# anchovy
Unix sockets can carry open file descriptors alongside data, but nothing in the
standard async I/O stack handles this. In async Rust you have to drop down to
`sendmsg`/`recvmsg` yourself. anchovy handles that: it wraps a `UnixStream` and
implements `AsyncRead`/`AsyncWrite` with fd passing via `SCM_RIGHTS` ancillary
messages.
## Usage
```toml
[dependencies]
anchovy = "0.1"
```
Use `DbusFdStream` or `WaylandFdStream` for those protocols.
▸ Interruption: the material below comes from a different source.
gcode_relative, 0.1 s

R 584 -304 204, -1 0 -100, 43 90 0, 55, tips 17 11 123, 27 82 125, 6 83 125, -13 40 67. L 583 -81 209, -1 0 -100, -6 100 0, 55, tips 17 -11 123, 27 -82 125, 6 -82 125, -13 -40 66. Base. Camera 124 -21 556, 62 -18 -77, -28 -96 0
For other cases,
use `AnchovyStream<S>` directly with `S` set to at least
`rustix::cmsg_space!(ScmRights(N))`, where `N` is the maximum number of file
descriptors you expect per message.
### Sending file descriptors
Push `OwnedFd` values into the write queue before writing. All queued
descriptors go out together in a single `sendmsg` call, then the queue is
cleared.
```rust,no_run
use anchovy::DbusFdStream;
use std::os::fd::OwnedFd;
use tokio::io::AsyncWriteExt;
async fn send_fd(stream: &mut DbusFdStream, fd: OwnedFd) -> std::io::Result<()> {
stream.write_queue_mut().push_back(fd);
stream.write_all(b"payload").await
}
```
### Receiving file descriptors
Descriptors received with a message land in the read queue. Drain it after
each read.
```rust,no_run
use anchovy::DbusFdStream;
use tokio::io::AsyncReadExt;
async fn recv_fds(stream: &mut DbusFdStream) -> std::io::Result<()> {
let mut buf = vec![0u8; 64];
stream.read(&mut buf).await?;
for fd in stream.read_queue_mut().drain(..) {
// handle fd
}
Ok(())
}
```
## Origin
[waynest](https://github.com/verdiwm/waynest) and
[abus](https://github.com/tailwags/abus) both needed this and ended up writing
the same wrapper independently. anchovy is that wrapper, extracted into a shared
crate before the two implementations diverged further.
## License
This project is licensed under the
[Apache-2.0 License](http://www.apache.org/licenses/LICENSE-2.0). For more
information, please see the [LICENSE](LICENSE) file.